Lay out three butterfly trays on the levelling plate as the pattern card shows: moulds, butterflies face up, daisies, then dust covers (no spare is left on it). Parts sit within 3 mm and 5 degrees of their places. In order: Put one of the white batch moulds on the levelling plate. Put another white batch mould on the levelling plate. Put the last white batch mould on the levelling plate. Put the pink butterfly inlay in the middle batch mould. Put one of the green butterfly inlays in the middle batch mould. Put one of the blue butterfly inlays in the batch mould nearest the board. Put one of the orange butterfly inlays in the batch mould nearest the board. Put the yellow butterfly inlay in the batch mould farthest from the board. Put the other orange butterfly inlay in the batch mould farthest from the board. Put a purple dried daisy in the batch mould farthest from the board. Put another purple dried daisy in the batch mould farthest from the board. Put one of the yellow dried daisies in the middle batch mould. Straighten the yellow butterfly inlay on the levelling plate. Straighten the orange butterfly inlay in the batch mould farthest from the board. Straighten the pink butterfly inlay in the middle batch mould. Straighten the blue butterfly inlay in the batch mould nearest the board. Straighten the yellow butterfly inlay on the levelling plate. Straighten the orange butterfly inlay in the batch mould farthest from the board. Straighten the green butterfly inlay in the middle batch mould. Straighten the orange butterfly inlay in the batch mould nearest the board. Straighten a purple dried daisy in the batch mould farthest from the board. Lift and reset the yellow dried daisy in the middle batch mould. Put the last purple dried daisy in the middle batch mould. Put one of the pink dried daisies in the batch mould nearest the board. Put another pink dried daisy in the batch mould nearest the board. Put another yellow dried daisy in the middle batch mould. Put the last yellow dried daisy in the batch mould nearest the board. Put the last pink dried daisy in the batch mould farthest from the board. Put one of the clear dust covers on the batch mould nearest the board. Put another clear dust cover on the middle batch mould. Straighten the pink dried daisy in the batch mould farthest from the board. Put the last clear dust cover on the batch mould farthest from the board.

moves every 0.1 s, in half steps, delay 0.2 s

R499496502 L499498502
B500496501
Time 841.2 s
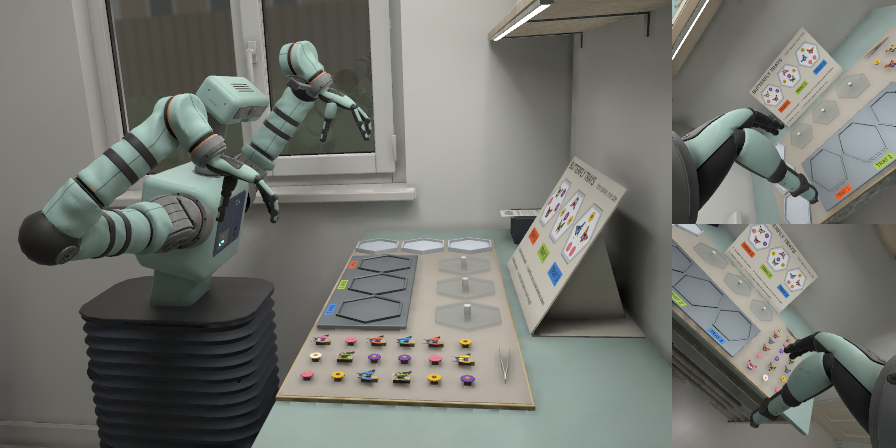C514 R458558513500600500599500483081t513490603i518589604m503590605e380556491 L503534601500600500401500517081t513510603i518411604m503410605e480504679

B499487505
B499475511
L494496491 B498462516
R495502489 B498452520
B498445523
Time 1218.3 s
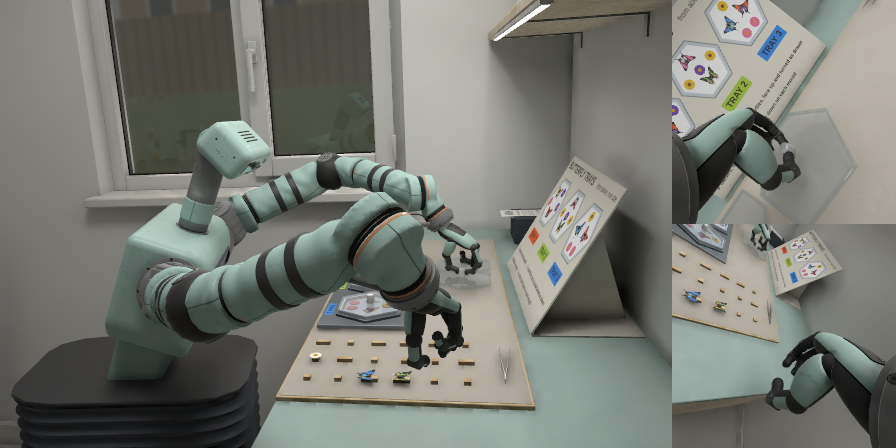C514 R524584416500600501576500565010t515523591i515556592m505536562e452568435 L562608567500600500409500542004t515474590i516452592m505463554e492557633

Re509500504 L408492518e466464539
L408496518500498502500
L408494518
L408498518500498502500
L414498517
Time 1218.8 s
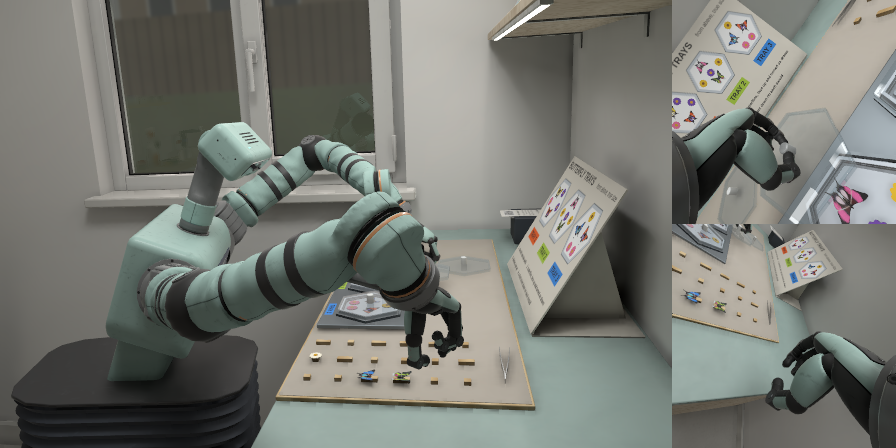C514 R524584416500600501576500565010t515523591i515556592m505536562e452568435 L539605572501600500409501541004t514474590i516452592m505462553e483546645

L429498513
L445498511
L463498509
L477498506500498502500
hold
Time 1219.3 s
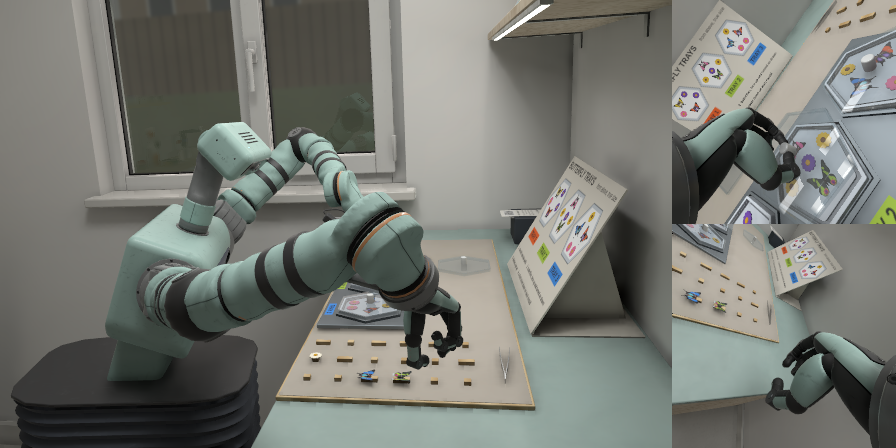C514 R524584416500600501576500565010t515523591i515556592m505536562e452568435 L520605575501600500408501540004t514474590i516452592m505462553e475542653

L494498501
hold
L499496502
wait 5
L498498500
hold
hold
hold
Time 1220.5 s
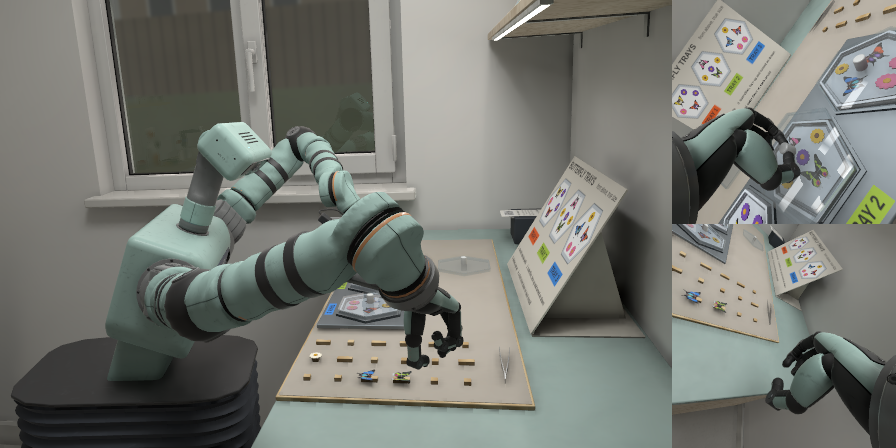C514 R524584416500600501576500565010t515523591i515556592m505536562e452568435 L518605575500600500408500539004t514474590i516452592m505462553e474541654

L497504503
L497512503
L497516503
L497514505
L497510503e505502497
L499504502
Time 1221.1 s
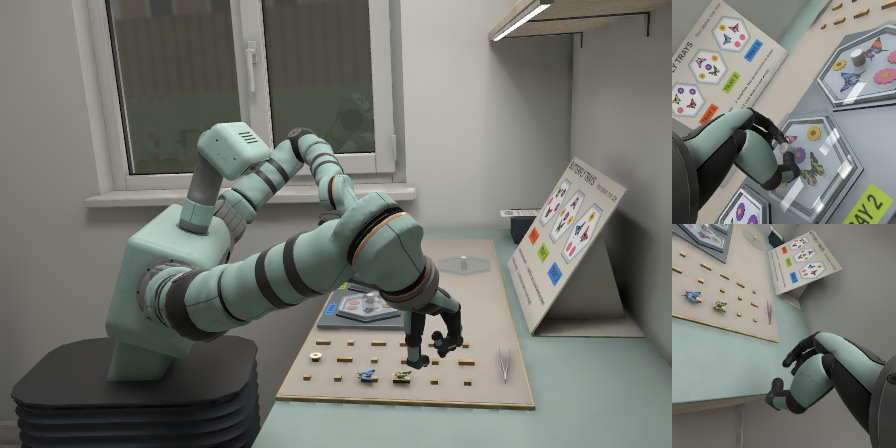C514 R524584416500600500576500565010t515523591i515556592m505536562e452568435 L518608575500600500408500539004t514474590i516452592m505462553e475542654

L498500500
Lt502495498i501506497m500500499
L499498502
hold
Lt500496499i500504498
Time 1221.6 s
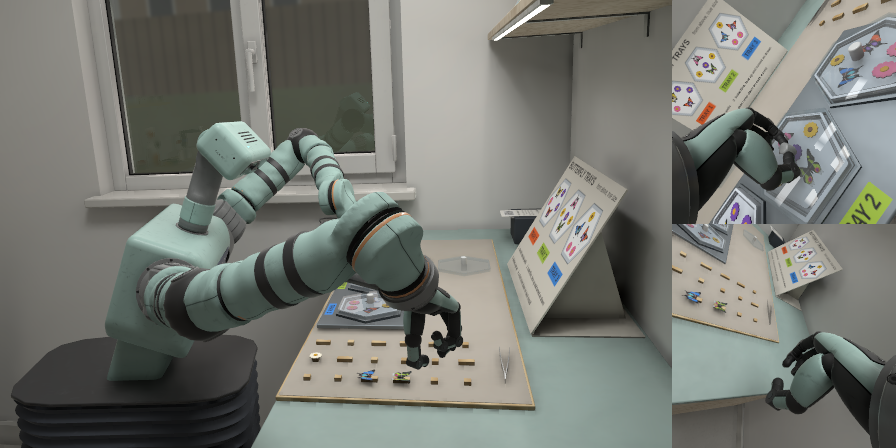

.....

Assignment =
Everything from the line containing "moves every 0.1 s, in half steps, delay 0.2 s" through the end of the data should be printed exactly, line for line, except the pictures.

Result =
moves every 0.1 s, in half steps, delay 0.2 s

R499496502 L499498502
B500496501
Time 841.2 s
C514 R458558513500600500599500483081t513490603i518589604m503590605e380556491 L503534601500600500401500517081t513510603i518411604m503410605e480504679

B499487505
B499475511
L494496491 B498462516
R495502489 B498452520
B498445523
Time 1218.3 s
C514 R524584416500600501576500565010t515523591i515556592m505536562e452568435 L562608567500600500409500542004t515474590i516452592m505463554e492557633

Re509500504 L408492518e466464539
L408496518500498502500
L408494518
L408498518500498502500
L414498517
Time 1218.8 s
C514 R524584416500600501576500565010t515523591i515556592m505536562e452568435 L539605572501600500409501541004t514474590i516452592m505462553e483546645

L429498513
L445498511
L463498509
L477498506500498502500
hold
Time 1219.3 s
C514 R524584416500600501576500565010t515523591i515556592m505536562e452568435 L520605575501600500408501540004t514474590i516452592m505462553e475542653

L494498501
hold
L499496502
wait 5
L498498500
hold
hold
hold
Time 1220.5 s
C514 R524584416500600501576500565010t515523591i515556592m505536562e452568435 L518605575500600500408500539004t514474590i516452592m505462553e474541654

L497504503
L497512503
L497516503
L497514505
L497510503e505502497
L499504502
Time 1221.1 s
C514 R524584416500600500576500565010t515523591i515556592m505536562e452568435 L518608575500600500408500539004t514474590i516452592m505462553e475542654

L498500500
Lt502495498i501506497m500500499
L499498502
hold
Lt500496499i500504498
Time 1221.6 s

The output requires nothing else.